I did occasionally go with friends, but it wasn’t the same as doing it on your own, when you could linger in favourite places, check that the displays were as you had left them the week before and just soak up the past.
Back then I didn’t bother with a guidebook which would have eaten into the week’s pocket money and then as now I preferred to find out for myself. It’s an arrogance which has often led to me losing out on the significance of a place, a statue or a thing.
My 1971 book is filled with black and white photographs, and a dense text which my ten-year-old me would have found heavy going.But looking through it again I have to confess it is full of interesting information, but it is a product of its time.
So there are 12 pictures of some of the most notable prisoners, but alas nothing on the more humble who found themselves inside the walls.
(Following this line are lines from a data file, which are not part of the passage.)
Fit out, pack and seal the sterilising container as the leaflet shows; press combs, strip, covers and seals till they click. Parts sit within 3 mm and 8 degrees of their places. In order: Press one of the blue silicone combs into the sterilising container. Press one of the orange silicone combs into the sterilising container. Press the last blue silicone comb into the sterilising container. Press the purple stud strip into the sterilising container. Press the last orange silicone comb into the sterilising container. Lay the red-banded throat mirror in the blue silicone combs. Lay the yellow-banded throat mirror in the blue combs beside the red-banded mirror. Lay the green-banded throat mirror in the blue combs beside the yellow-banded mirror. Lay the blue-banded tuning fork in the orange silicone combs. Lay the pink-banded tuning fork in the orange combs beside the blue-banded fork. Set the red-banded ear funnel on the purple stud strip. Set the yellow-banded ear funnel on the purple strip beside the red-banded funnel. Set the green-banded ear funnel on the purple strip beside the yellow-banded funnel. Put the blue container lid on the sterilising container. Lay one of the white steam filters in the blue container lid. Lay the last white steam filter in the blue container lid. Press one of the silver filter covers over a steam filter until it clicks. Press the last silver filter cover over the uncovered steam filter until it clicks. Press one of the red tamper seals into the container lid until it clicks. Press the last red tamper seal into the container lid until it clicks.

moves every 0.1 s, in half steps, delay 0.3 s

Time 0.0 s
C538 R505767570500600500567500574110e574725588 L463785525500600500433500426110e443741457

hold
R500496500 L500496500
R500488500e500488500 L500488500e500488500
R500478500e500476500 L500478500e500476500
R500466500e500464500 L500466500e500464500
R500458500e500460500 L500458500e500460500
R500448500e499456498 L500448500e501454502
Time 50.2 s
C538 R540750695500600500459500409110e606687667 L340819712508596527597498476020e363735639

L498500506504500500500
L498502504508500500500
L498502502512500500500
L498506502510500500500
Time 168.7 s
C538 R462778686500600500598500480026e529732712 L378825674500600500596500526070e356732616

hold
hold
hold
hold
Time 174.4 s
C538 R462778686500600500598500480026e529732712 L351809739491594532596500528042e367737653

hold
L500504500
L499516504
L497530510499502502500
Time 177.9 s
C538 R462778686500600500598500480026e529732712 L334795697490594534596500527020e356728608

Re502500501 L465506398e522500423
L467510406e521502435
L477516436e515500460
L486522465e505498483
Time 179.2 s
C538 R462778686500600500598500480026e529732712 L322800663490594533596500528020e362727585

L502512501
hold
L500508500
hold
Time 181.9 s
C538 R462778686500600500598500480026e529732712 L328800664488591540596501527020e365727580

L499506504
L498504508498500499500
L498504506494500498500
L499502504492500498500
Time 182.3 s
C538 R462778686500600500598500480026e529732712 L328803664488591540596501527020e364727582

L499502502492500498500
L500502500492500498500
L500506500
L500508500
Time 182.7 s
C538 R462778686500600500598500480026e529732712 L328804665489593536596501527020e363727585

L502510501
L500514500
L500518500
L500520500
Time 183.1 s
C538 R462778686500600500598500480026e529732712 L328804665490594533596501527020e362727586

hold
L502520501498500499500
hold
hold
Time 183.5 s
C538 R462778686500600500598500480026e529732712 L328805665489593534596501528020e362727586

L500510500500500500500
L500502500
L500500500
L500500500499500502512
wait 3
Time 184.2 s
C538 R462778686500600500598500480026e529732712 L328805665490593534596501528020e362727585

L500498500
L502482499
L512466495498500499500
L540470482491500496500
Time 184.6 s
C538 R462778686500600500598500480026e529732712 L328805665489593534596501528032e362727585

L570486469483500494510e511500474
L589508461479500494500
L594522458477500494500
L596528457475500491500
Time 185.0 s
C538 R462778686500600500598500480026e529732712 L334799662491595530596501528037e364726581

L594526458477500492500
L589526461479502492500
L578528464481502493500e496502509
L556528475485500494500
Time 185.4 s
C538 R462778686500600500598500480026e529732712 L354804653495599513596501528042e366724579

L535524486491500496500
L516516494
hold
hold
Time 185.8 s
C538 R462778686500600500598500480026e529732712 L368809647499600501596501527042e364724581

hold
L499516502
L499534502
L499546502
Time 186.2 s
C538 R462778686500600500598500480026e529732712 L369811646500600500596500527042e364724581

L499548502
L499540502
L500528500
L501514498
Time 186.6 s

Nor is there any reference to what it would have been like to live and work there, which even then was a question I would have loved to ask.
Today the guidebooks and some of exhibits on display at many of our historic places will feature the living and working conditions of those who toiled in the kitchens, guarded the gates or just whiled away the hours between sunrise and sun set.
But perhaps I am being harsh and so with that thought I will close.
Leaving me just to reflect on the cover which I like and reminds me of much else of the art work around in the 1960s.
Of course today most of us will have checked out a museum on line either before or after a visit, but then at 10 in 1959 that wasn't an option.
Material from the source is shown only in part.